Adam Shearer born John Adam Weinland Shearer and better known by his band and recording name John Weinland or Weinland is an American singer-songwriter. Shearer has released four studio albums and is also a member of the band Alialujah Choir.

==Beginnings==
Born in Kalispell, Montana Shearer grew up in a musical family. His dad taught guitar lessons and his mom who studied music at college, played organ at the local church. With only two radio stations in Kalispell, a classic rock and country stations, Shearer's parents were the first to introduce Adam to the music of Neil Young, Cat Stevens and other folk influences. In 1998 Shearer moved to Portland, Oregon to study psychology at Lewis and Clark College. After graduating in 2001, Shearer began writing and performing songs under the name John Weinland. Using a makeshift home studio in 2003/2004 Shearer recorded a series of songs that he pressed to vinyl and sold at Portland shows.

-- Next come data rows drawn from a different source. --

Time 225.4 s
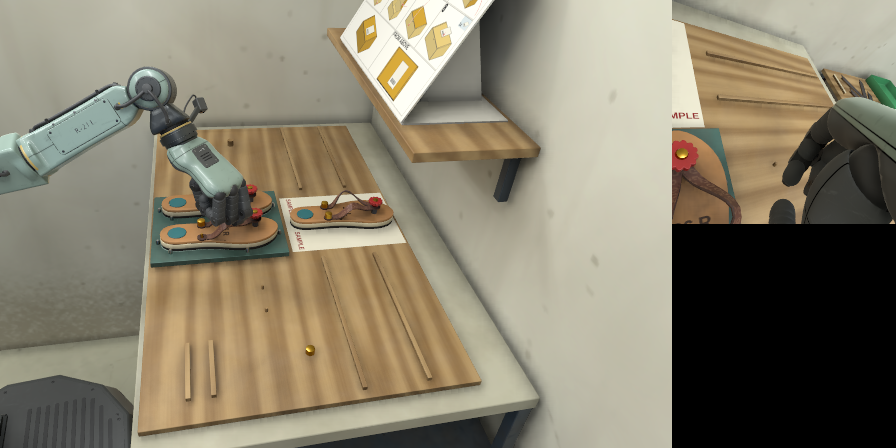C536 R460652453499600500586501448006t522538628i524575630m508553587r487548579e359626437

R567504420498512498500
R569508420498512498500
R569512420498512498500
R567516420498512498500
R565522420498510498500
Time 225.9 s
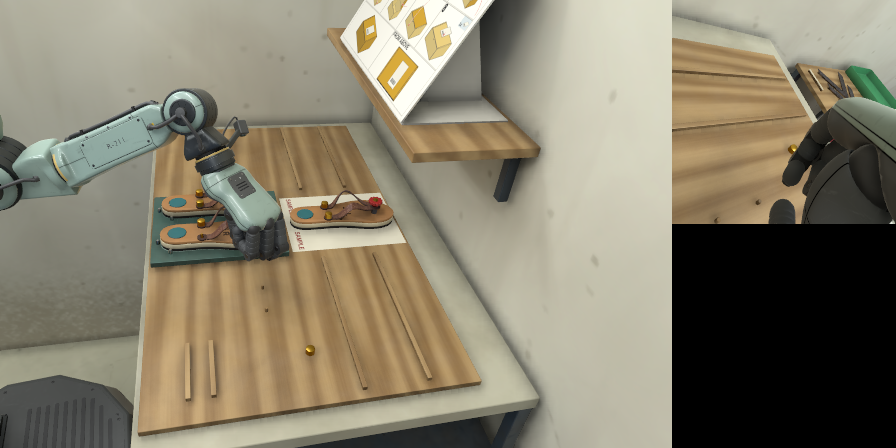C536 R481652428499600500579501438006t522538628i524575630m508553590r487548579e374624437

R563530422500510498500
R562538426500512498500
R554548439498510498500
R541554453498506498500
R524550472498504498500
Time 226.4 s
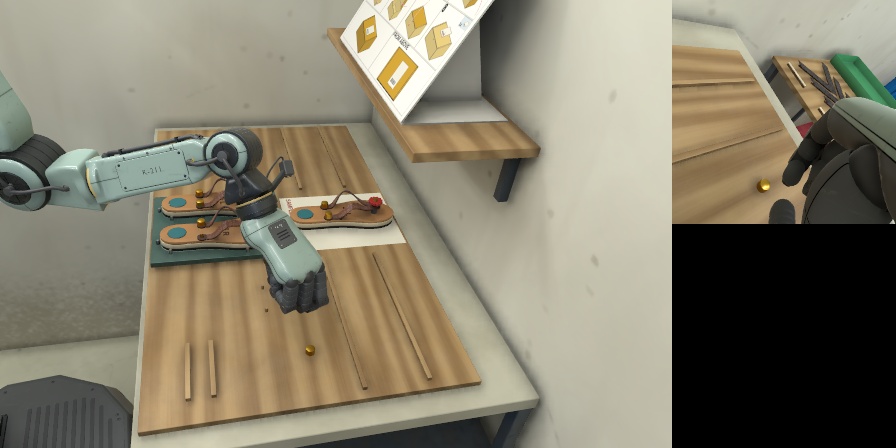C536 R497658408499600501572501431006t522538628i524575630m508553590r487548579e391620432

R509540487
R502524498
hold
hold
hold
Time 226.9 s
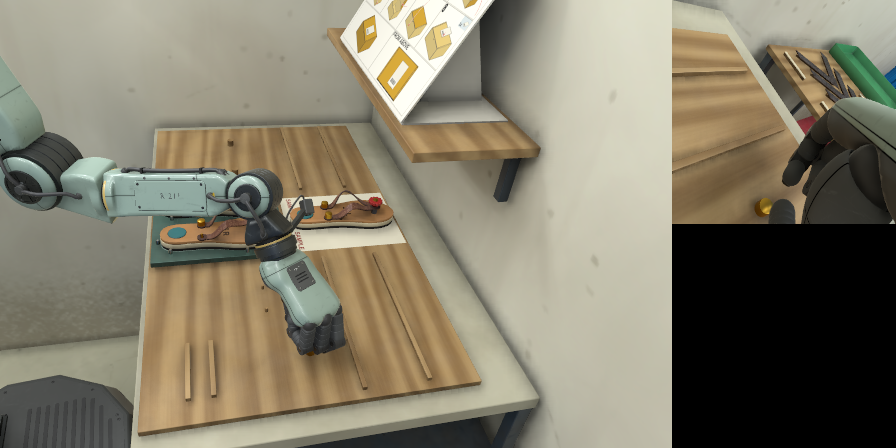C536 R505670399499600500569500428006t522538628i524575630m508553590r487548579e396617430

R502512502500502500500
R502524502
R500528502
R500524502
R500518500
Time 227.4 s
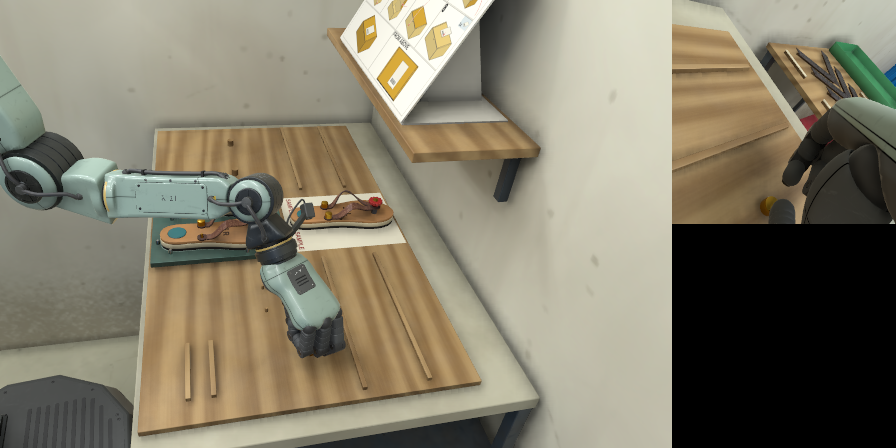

In 2005 Aaron Pomerantz (dobro/mandolin) and Rory Brown (bass) joined Shearer and took John Weinland from a solo project to a trio. The following year additional musicians joined the band and in 2006 Shearer recorded his first studio album Demersville.

==Weinland albums==

===Demersville (2006)===
Released on July 4, 2006, Demersville was recorded at Portland's Type Foundry and was produced by John Weinland and Adam Selzer. In addition to Aaron Pomerantz (dobro, mandolin, harmony vocals) and Rory Brown (bass); Ian Lyles played drums and banjo on the Demersville album and later became the primary drummer for Weinland.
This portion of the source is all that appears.